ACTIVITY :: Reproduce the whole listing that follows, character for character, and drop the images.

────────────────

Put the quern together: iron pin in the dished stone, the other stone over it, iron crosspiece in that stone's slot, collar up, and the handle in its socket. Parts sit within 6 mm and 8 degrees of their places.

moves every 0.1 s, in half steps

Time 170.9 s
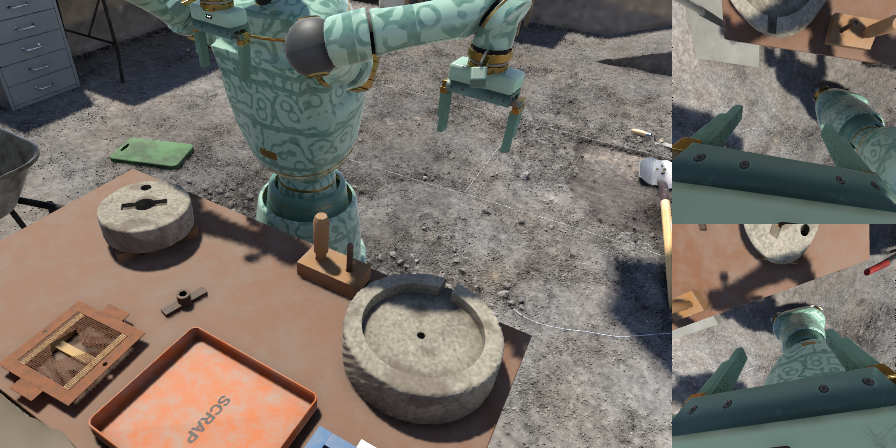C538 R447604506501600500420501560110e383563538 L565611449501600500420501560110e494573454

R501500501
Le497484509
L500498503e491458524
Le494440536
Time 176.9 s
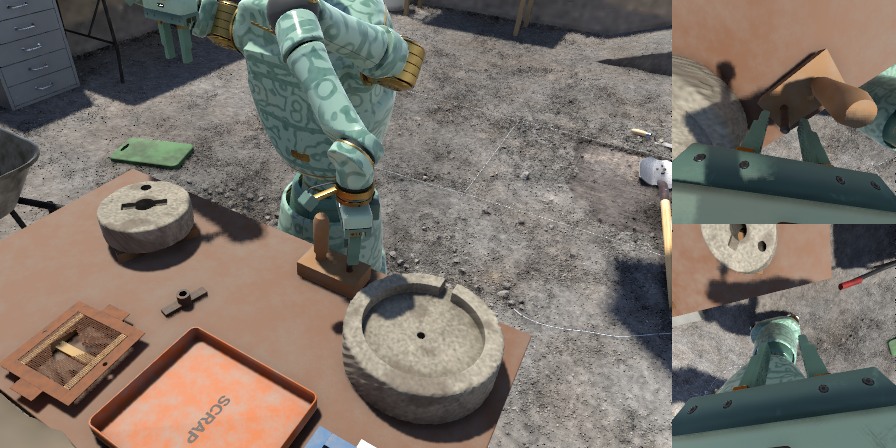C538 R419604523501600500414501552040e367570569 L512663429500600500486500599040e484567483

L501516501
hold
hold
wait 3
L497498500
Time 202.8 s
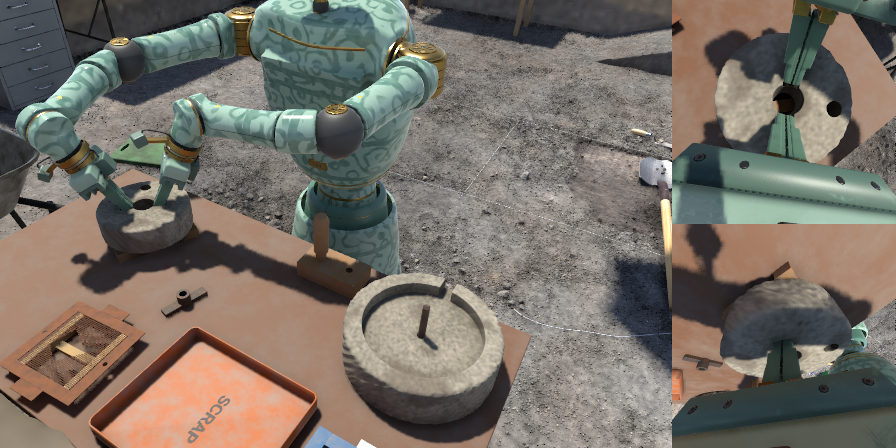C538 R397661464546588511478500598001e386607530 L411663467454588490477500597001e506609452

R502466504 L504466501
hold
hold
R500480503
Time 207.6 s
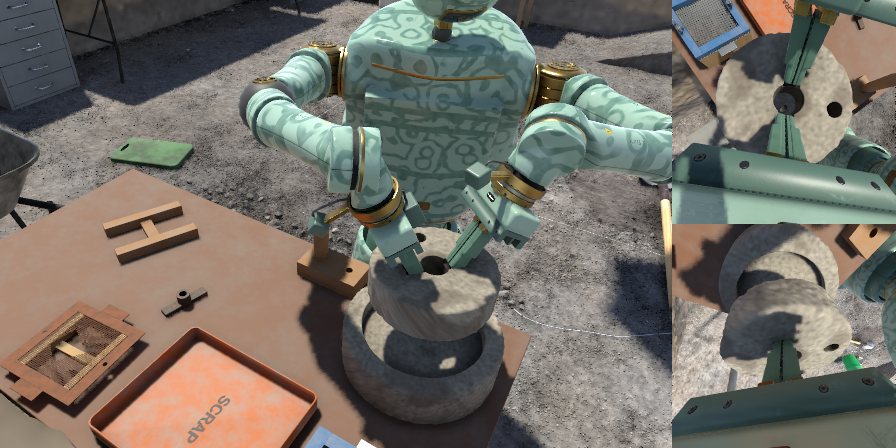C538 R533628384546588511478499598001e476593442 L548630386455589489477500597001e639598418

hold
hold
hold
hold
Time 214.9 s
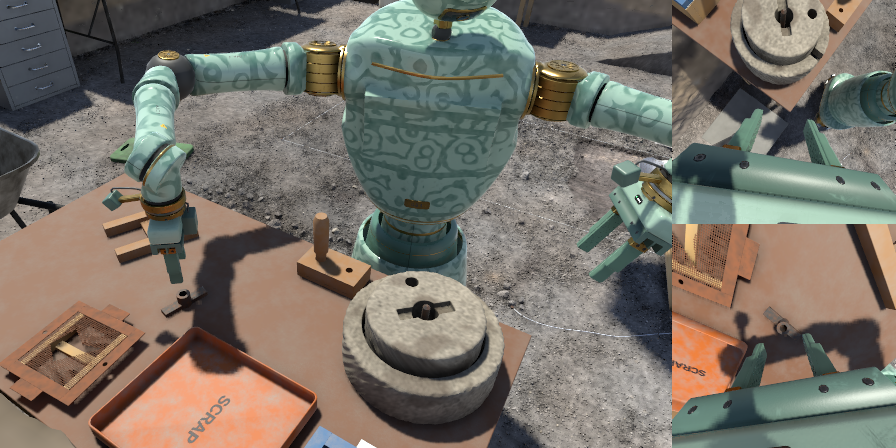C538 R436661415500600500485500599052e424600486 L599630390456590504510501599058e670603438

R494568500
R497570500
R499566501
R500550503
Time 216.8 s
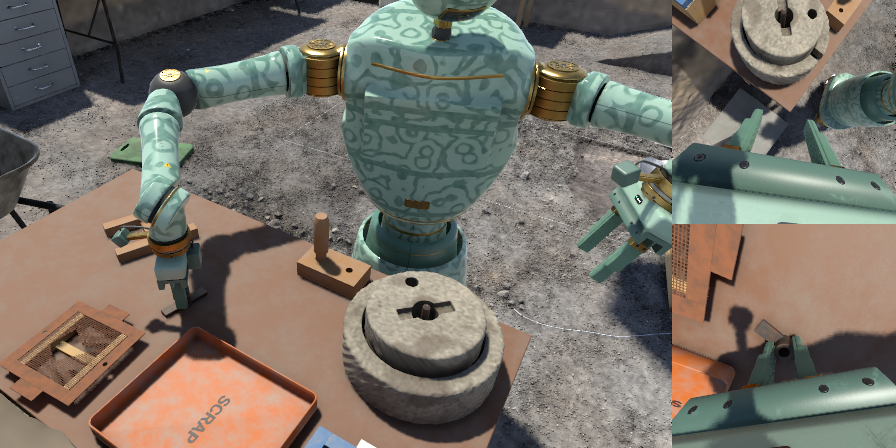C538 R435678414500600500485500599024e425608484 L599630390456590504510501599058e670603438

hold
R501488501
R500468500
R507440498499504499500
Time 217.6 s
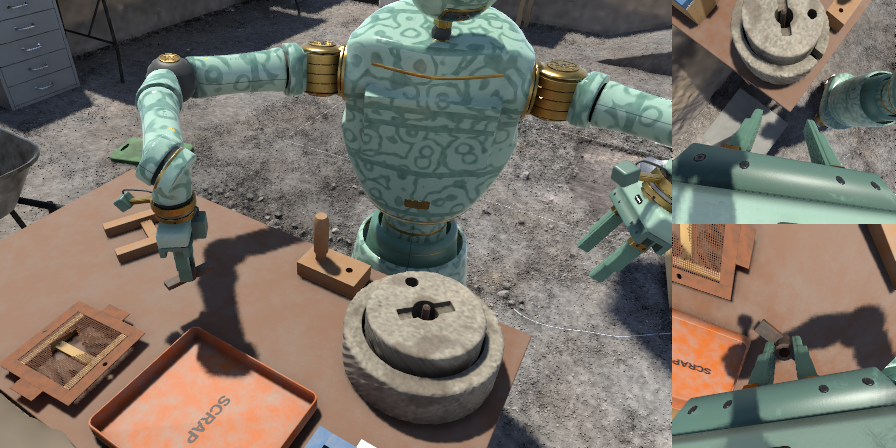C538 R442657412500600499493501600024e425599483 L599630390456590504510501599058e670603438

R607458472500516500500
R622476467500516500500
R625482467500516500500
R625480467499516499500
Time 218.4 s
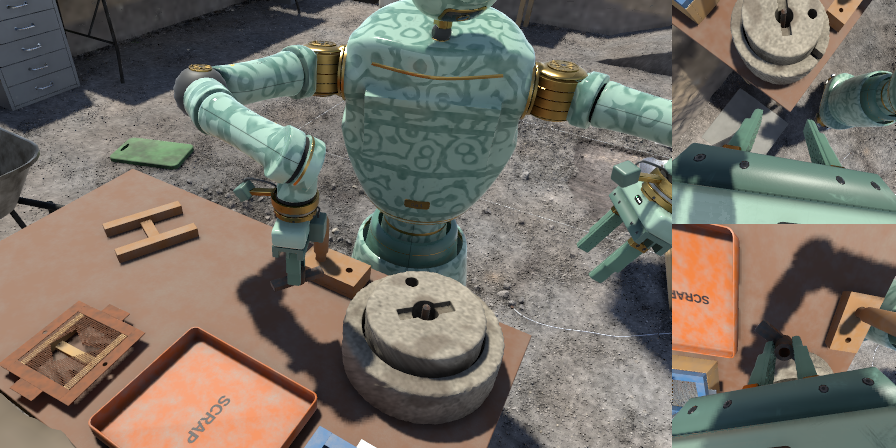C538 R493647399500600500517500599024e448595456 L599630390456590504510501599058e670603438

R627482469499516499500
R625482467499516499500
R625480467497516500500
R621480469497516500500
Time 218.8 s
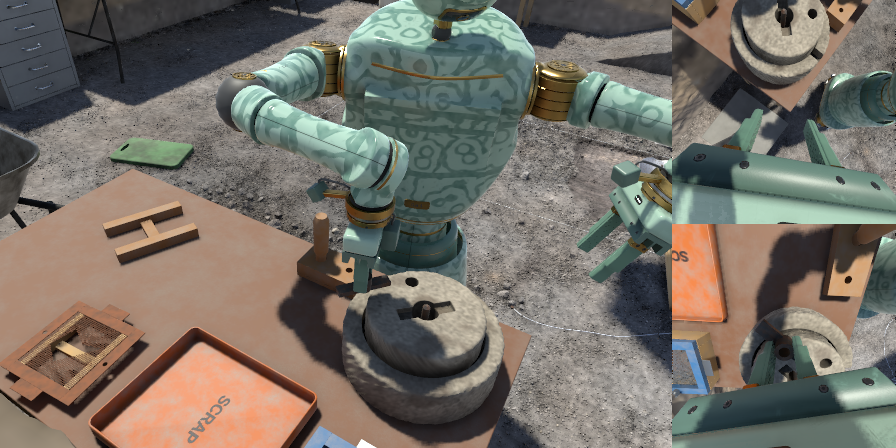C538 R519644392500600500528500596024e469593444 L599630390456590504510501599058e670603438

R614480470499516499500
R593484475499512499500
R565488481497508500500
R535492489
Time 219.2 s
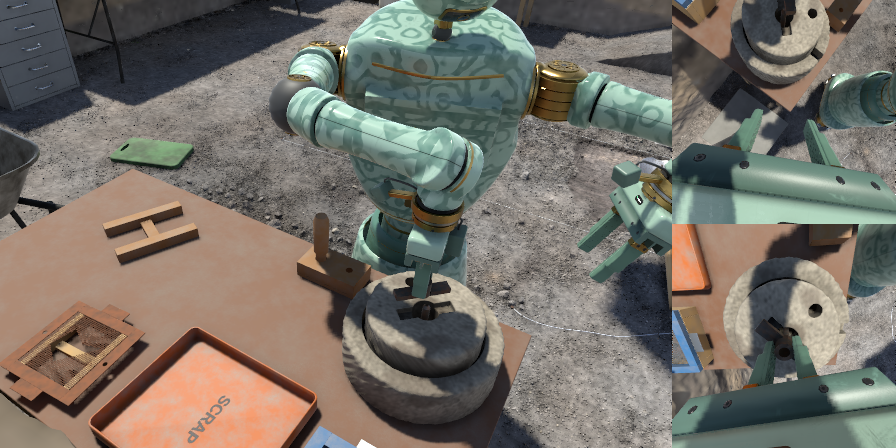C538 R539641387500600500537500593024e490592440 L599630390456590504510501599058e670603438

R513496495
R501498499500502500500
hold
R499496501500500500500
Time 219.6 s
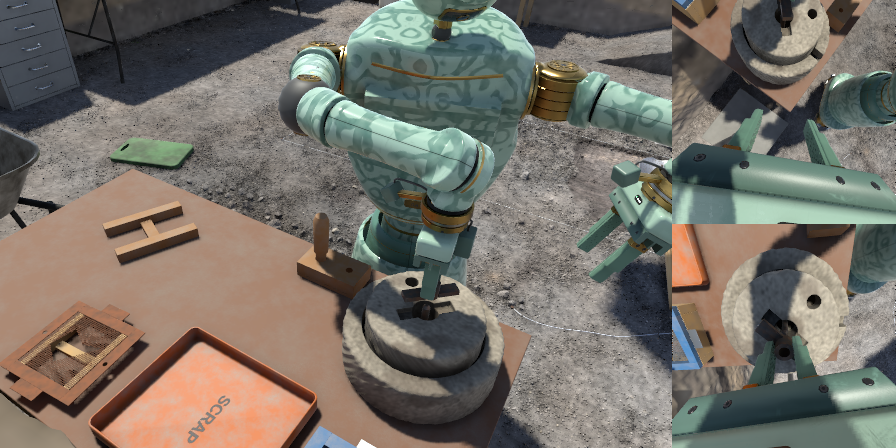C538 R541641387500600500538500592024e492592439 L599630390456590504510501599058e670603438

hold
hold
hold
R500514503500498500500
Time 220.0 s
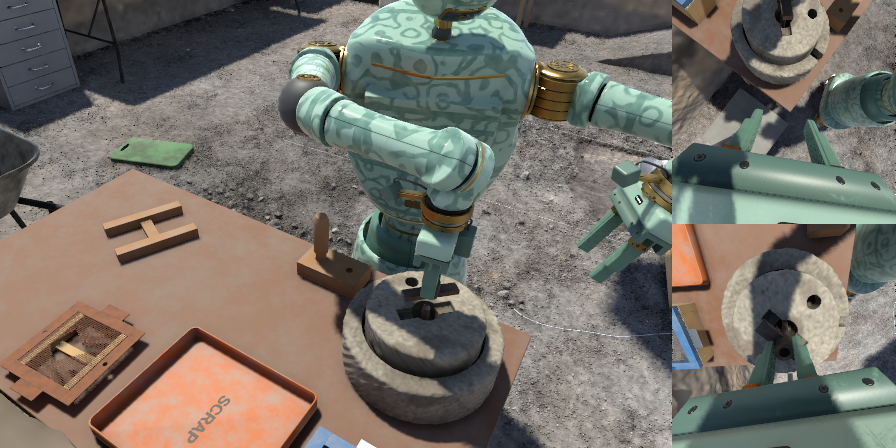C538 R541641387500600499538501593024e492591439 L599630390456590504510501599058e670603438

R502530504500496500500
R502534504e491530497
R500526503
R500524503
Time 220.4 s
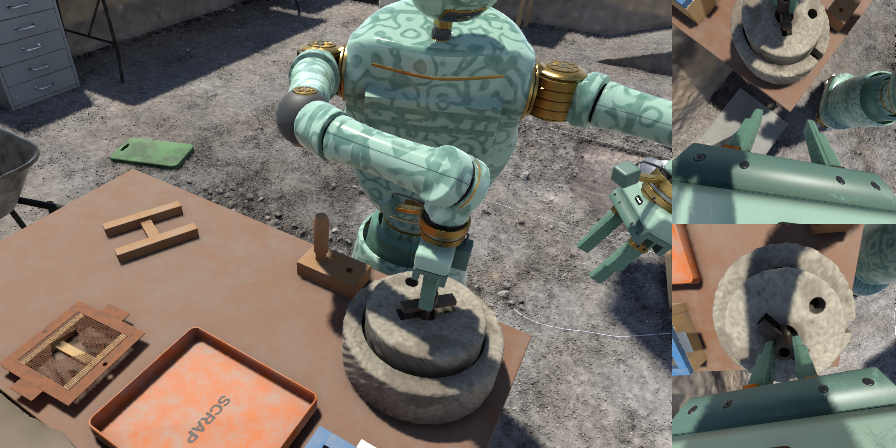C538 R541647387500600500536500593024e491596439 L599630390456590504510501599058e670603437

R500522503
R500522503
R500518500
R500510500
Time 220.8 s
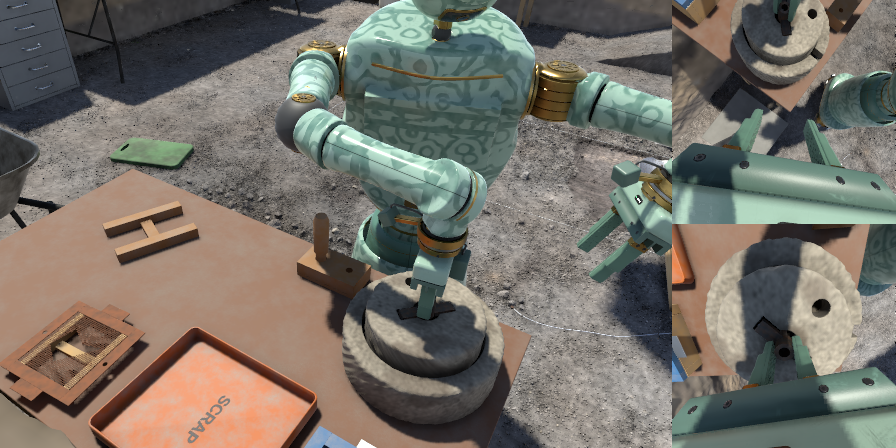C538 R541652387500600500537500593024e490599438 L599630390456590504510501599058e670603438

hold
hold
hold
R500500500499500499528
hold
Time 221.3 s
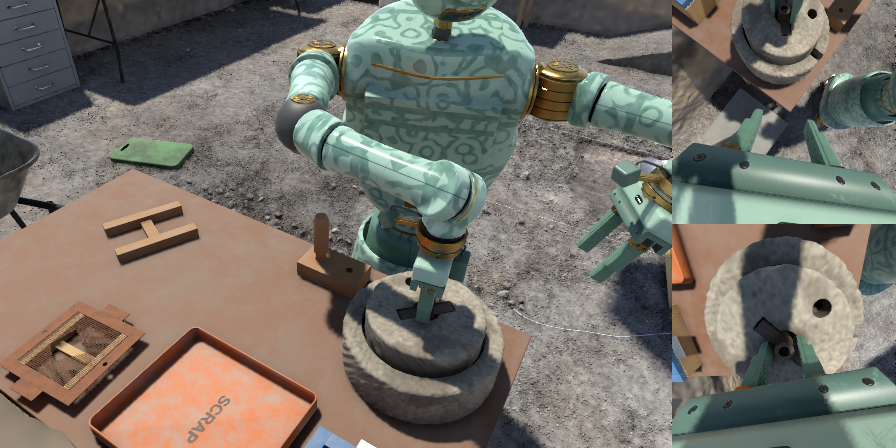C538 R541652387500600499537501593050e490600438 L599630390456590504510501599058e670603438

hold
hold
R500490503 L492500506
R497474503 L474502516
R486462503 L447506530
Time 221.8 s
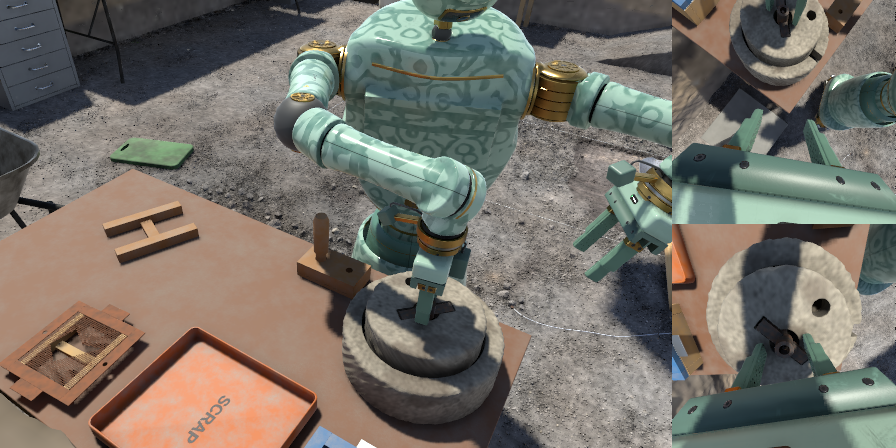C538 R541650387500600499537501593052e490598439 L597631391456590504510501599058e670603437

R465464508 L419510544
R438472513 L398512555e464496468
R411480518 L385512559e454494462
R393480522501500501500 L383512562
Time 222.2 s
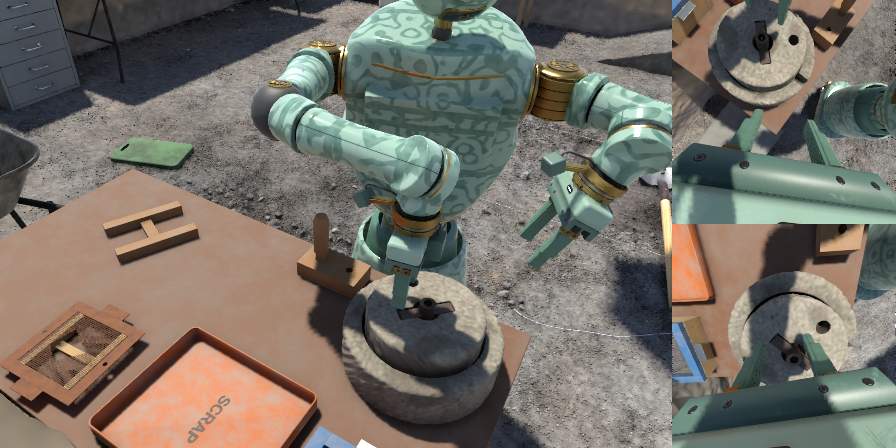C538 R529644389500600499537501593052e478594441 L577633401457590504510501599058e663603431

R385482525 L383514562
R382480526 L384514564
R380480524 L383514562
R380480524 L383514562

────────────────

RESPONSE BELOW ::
Put the quern together: iron pin in the dished stone, the other stone over it, iron crosspiece in that stone's slot, collar up, and the handle in its socket. Parts sit within 6 mm and 8 degrees of their places.

moves every 0.1 s, in half steps

Time 170.9 s
C538 R447604506501600500420501560110e383563538 L565611449501600500420501560110e494573454

R501500501
Le497484509
L500498503e491458524
Le494440536
Time 176.9 s
C538 R419604523501600500414501552040e367570569 L512663429500600500486500599040e484567483

L501516501
hold
hold
wait 3
L497498500
Time 202.8 s
C538 R397661464546588511478500598001e386607530 L411663467454588490477500597001e506609452

R502466504 L504466501
hold
hold
R500480503
Time 207.6 s
C538 R533628384546588511478499598001e476593442 L548630386455589489477500597001e639598418

hold
hold
hold
hold
Time 214.9 s
C538 R436661415500600500485500599052e424600486 L599630390456590504510501599058e670603438

R494568500
R497570500
R499566501
R500550503
Time 216.8 s
C538 R435678414500600500485500599024e425608484 L599630390456590504510501599058e670603438

hold
R501488501
R500468500
R507440498499504499500
Time 217.6 s
C538 R442657412500600499493501600024e425599483 L599630390456590504510501599058e670603438

R607458472500516500500
R622476467500516500500
R625482467500516500500
R625480467499516499500
Time 218.4 s
C538 R493647399500600500517500599024e448595456 L599630390456590504510501599058e670603438

R627482469499516499500
R625482467499516499500
R625480467497516500500
R621480469497516500500
Time 218.8 s
C538 R519644392500600500528500596024e469593444 L599630390456590504510501599058e670603438

R614480470499516499500
R593484475499512499500
R565488481497508500500
R535492489
Time 219.2 s
C538 R539641387500600500537500593024e490592440 L599630390456590504510501599058e670603438

R513496495
R501498499500502500500
hold
R499496501500500500500
Time 219.6 s
C538 R541641387500600500538500592024e492592439 L599630390456590504510501599058e670603438

hold
hold
hold
R500514503500498500500
Time 220.0 s
C538 R541641387500600499538501593024e492591439 L599630390456590504510501599058e670603438

R502530504500496500500
R502534504e491530497
R500526503
R500524503
Time 220.4 s
C538 R541647387500600500536500593024e491596439 L599630390456590504510501599058e670603437

R500522503
R500522503
R500518500
R500510500
Time 220.8 s
C538 R541652387500600500537500593024e490599438 L599630390456590504510501599058e670603438

hold
hold
hold
R500500500499500499528
hold
Time 221.3 s
C538 R541652387500600499537501593050e490600438 L599630390456590504510501599058e670603438

hold
hold
R500490503 L492500506
R497474503 L474502516
R486462503 L447506530
Time 221.8 s
C538 R541650387500600499537501593052e490598439 L597631391456590504510501599058e670603437

R465464508 L419510544
R438472513 L398512555e464496468
R411480518 L385512559e454494462
R393480522501500501500 L383512562
Time 222.2 s
C538 R529644389500600499537501593052e478594441 L577633401457590504510501599058e663603431

R385482525 L383514562
R382480526 L384514564
R380480524 L383514562
R380480524 L383514562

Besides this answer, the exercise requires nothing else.